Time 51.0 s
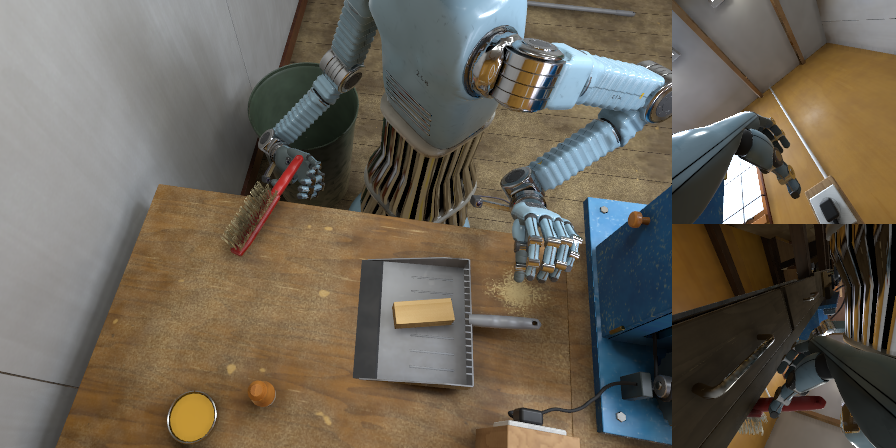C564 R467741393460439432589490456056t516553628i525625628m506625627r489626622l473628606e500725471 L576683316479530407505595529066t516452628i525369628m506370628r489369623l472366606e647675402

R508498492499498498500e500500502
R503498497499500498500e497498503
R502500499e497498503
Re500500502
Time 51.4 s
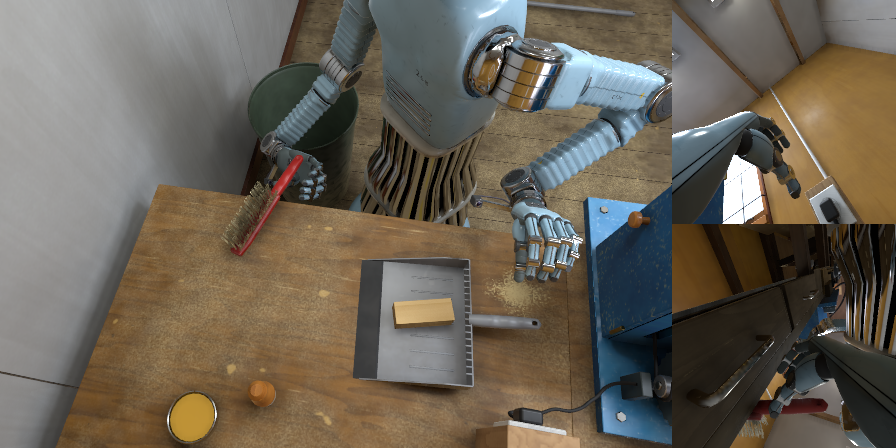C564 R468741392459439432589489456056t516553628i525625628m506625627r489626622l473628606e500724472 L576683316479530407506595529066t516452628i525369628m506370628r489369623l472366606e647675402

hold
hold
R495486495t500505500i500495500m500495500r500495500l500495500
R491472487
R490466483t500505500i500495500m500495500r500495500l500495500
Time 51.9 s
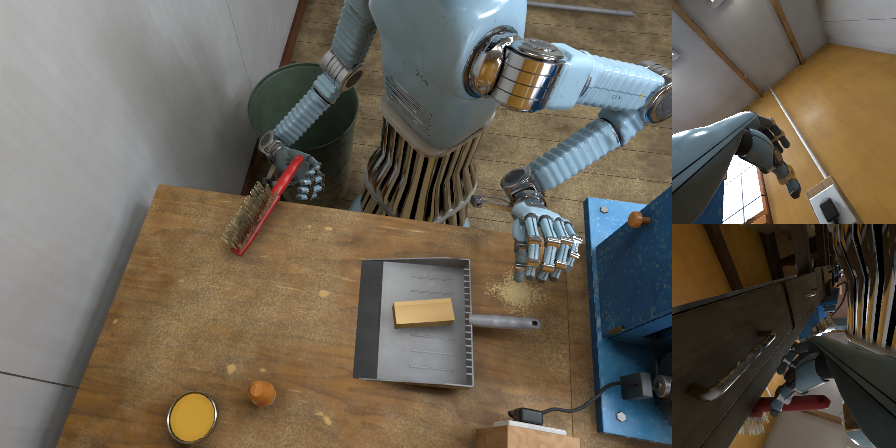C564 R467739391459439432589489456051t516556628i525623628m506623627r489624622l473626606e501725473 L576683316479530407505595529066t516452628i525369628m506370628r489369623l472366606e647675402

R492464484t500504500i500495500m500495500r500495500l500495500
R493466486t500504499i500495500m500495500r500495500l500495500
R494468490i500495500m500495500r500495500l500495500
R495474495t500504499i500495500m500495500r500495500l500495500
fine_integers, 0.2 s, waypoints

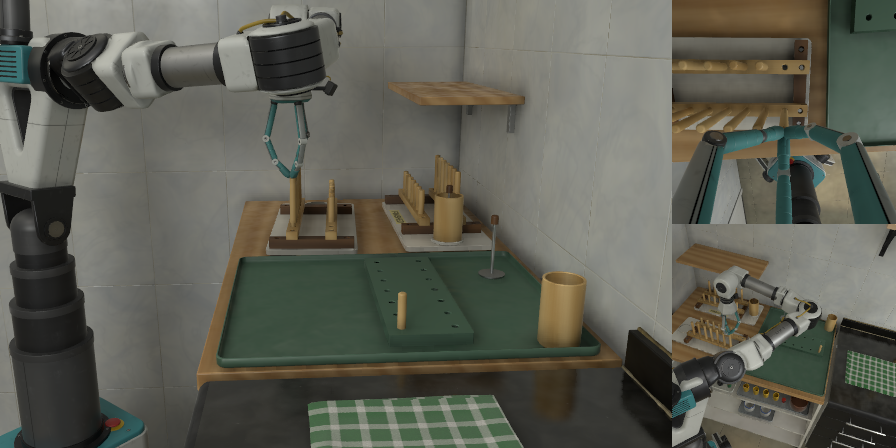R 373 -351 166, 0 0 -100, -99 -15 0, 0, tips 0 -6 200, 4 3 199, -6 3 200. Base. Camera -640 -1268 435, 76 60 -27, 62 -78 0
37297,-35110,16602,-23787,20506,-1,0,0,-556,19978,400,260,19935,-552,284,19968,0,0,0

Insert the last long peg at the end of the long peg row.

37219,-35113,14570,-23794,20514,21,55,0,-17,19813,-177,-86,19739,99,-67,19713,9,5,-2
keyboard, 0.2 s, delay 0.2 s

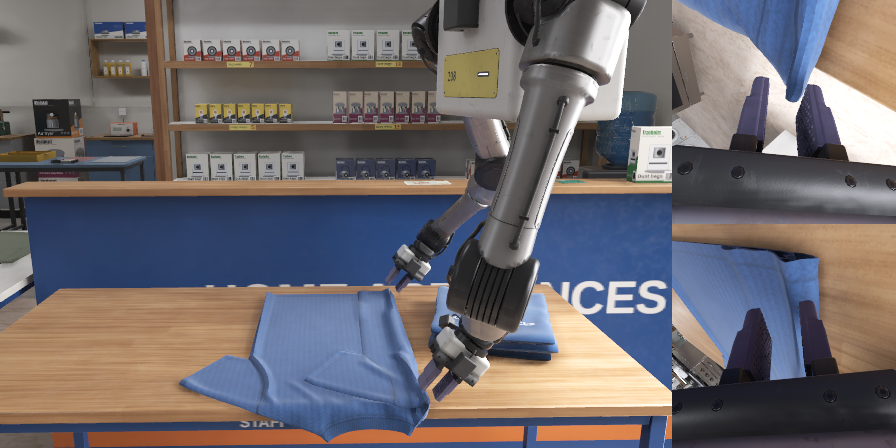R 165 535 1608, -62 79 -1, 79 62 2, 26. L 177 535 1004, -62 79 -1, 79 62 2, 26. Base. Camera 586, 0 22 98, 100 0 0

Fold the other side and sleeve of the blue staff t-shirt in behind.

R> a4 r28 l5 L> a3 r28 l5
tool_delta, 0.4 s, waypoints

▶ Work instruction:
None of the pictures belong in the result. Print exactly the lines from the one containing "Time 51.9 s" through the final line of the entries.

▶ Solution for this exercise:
Time 51.9 s
C564 R467739391459439432589489456051t516556628i525623628m506623627r489624622l473626606e501725473 L576683316479530407505595529066t516452628i525369628m506370628r489369623l472366606e647675402

R492464484t500504500i500495500m500495500r500495500l500495500
R493466486t500504499i500495500m500495500r500495500l500495500
R494468490i500495500m500495500r500495500l500495500
R495474495t500504499i500495500m500495500r500495500l500495500
fine_integers, 0.2 s, waypoints

R 373 -351 166, 0 0 -100, -99 -15 0, 0, tips 0 -6 200, 4 3 199, -6 3 200. Base. Camera -640 -1268 435, 76 60 -27, 62 -78 0
37297,-35110,16602,-23787,20506,-1,0,0,-556,19978,400,260,19935,-552,284,19968,0,0,0

Insert the last long peg at the end of the long peg row.

37219,-35113,14570,-23794,20514,21,55,0,-17,19813,-177,-86,19739,99,-67,19713,9,5,-2
keyboard, 0.2 s, delay 0.2 s

R 165 535 1608, -62 79 -1, 79 62 2, 26. L 177 535 1004, -62 79 -1, 79 62 2, 26. Base. Camera 586, 0 22 98, 100 0 0

Fold the other side and sleeve of the blue staff t-shirt in behind.

R> a4 r28 l5 L> a3 r28 l5
tool_delta, 0.4 s, waypoints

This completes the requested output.